Python 3.12, Ollama (gpt-oss:20b planning/writer/researcher/fact-checker, qwen2.5-coder:32b analyzer, qwen3:8b-q4_K_M lite-profile and fast-path), DeepAgents + LangChain + LangGraph (StateGraph/Send deterministic pipeline), langgraph-checkpoint-sqlite (thread checkpointing), ddgs (web search), BeautifulSoup/lxml + pypdf/pdfplumber + openpyxl + python-docx (scraping and document parsing), OpenTelemetry + Arize Phoenix (opt-in local tracing), keyring (secret storage), stdlib http.server + SSE (web UI/API), SwiftUI (macOS app). Cloud fallback, off by default: Anthropic / OpenAI / Groq via langchain-anthropic and langchain-openai.

Surfaces

CLI — localsmartz "question", interactive REPL, --thread <name> for resumable research, --list-threads
HTTP server — localsmartz --serve runs an SSE-streaming server on 127.0.0.1:11435 (stdlib http.server, no extra deps)
macOS app — SwiftUI wrapper around the Python backend. NavigationSplitView for thread history, streaming output, MenuBarExtra. Subprocess-launched backend, SSE streamed via URLSession.bytes. Builds via XcodeGen + Xcode 14+, ships as a DMG.

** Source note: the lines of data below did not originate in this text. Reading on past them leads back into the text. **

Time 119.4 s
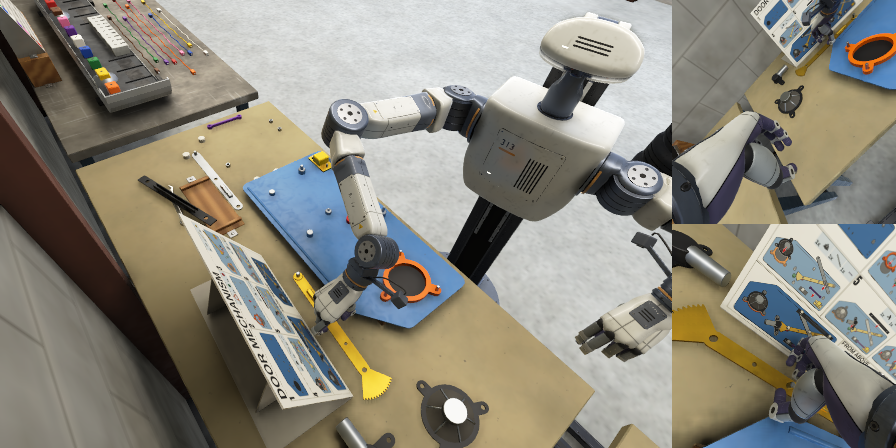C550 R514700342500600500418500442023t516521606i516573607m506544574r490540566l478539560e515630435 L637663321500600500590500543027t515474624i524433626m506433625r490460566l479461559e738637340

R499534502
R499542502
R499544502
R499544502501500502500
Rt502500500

Local Smartz macOS app showing a research run in progress with the live trace queue ::border

Key Design Decisions

Calculation policy is non-negotiable — every numeric answer flows through python_exec, never LLM-generated arithmetic. Local models hallucinate numbers reliably.

Sync tools, not async — local models behave better with synchronous tool execution. The async-first patterns common in cloud frameworks introduce timing variability the local stack handles poorly.

ChatOllama, not OpenAI compatibility shim — the OpenAI-compat layer silently drops tool calls in streaming mode. langchain-ollama keeps the tool-call channel intact.

Thread context + artifact manifest — ported wholesale from Stratagem. messages.jsonl + context.md per thread, plus an artifact manifest tracking every generated output. Research is resumable across sessions.

Resilient parameter parsing — create_report and create_spreadsheet accept both list-of-dict and stringified JSON arguments. Local models stringify roughly 20% of structured tool calls; rather than fight that, parse both shapes.

Results

⚠️ no benchmark yet — no throughput, accuracy, or task-completion numbers have been published for either hardware profile. What’s on record from the build: two auto-detected profiles (full on a 128 GB Mac, lite on a 20 GB M4), an observed ~20% stringified-JSON rate on structured tool calls from local models (the reason create_report/create_spreadsheet parse both shapes), and a fixed 5-tool whitelist plus turn-cap for the lite profile’s loop detector. No end-to-end research-run timing, cost, or output-quality measurements exist yet.